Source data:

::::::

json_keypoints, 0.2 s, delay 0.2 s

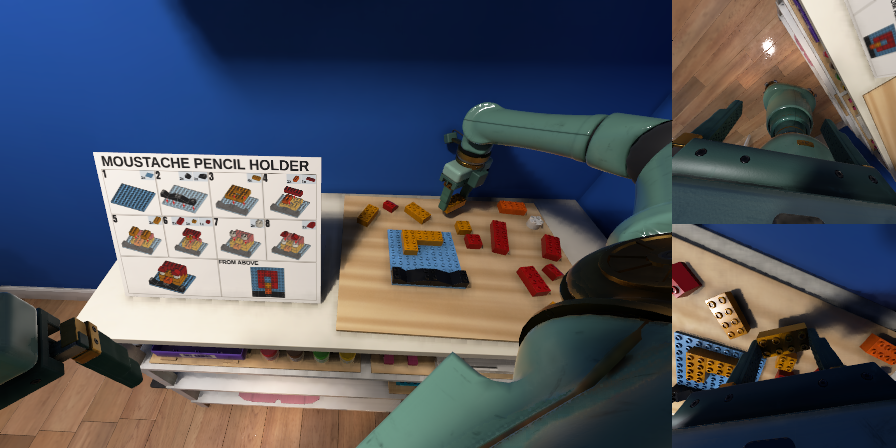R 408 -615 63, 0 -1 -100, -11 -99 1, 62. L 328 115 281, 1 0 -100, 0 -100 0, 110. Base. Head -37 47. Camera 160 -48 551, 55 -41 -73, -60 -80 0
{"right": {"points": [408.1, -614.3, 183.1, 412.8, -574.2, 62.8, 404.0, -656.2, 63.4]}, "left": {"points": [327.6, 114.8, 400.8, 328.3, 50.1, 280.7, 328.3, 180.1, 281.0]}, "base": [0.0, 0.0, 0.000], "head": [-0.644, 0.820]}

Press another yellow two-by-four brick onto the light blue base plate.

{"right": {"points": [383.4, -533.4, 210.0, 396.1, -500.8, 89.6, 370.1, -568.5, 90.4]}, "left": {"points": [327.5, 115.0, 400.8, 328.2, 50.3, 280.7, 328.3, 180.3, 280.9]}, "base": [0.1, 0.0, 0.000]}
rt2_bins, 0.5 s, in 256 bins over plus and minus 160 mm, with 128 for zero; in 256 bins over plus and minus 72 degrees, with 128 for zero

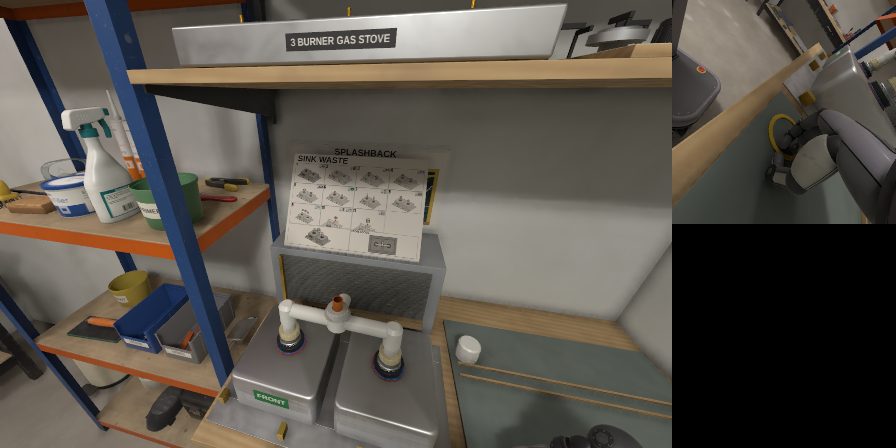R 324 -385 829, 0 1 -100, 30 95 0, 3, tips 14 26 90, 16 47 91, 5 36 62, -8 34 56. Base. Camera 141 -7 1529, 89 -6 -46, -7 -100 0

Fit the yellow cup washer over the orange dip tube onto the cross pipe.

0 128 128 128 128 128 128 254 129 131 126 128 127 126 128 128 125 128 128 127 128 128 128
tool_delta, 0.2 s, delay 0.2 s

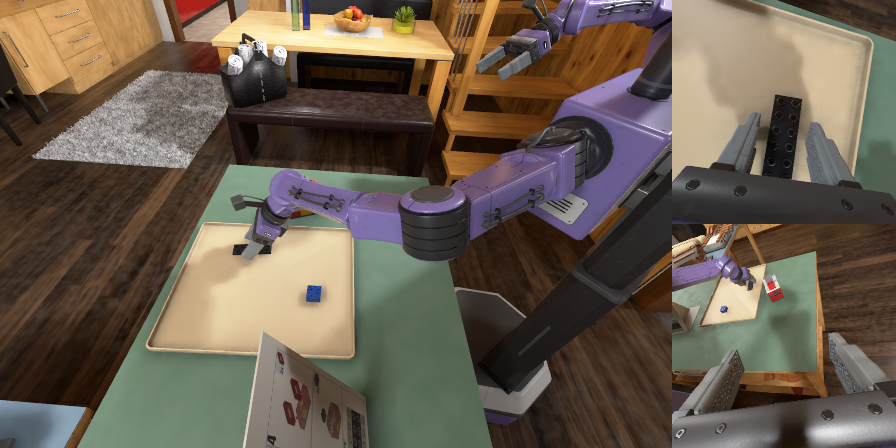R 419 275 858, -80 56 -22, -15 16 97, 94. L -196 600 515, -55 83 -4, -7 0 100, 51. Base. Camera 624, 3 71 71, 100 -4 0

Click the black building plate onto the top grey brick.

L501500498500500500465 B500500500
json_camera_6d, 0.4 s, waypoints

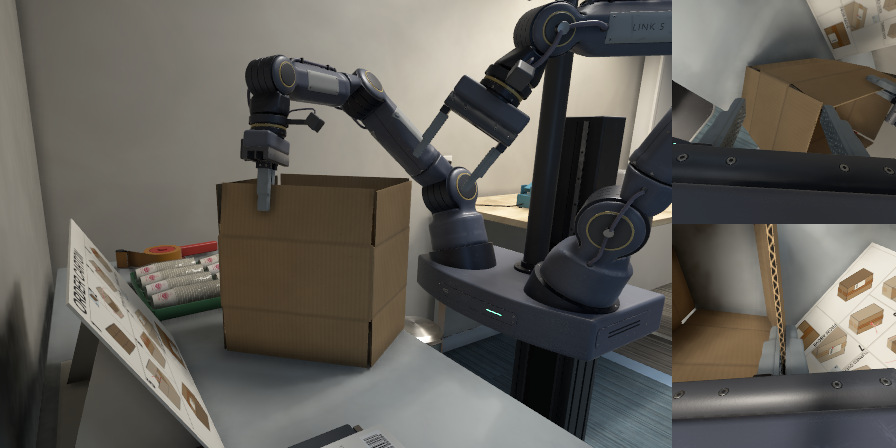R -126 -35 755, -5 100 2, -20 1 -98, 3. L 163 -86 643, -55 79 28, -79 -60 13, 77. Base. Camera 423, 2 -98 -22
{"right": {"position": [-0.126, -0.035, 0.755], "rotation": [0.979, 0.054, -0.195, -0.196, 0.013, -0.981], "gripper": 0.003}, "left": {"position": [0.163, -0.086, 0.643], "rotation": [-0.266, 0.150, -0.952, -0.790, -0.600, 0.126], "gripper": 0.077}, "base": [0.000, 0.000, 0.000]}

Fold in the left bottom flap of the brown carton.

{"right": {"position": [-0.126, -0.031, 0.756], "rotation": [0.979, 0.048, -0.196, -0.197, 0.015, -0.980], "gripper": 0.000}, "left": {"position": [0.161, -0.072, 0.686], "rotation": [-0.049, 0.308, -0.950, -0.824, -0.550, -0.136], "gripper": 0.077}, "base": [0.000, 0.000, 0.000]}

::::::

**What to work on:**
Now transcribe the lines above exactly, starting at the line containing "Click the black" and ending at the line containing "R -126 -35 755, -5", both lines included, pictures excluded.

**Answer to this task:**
Click the black building plate onto the top grey brick.

L501500498500500500465 B500500500
json_camera_6d, 0.4 s, waypoints

R -126 -35 755, -5 100 2, -20 1 -98, 3. L 163 -86 643, -55 79 28, -79 -60 13, 77. Base. Camera 423, 2 -98 -22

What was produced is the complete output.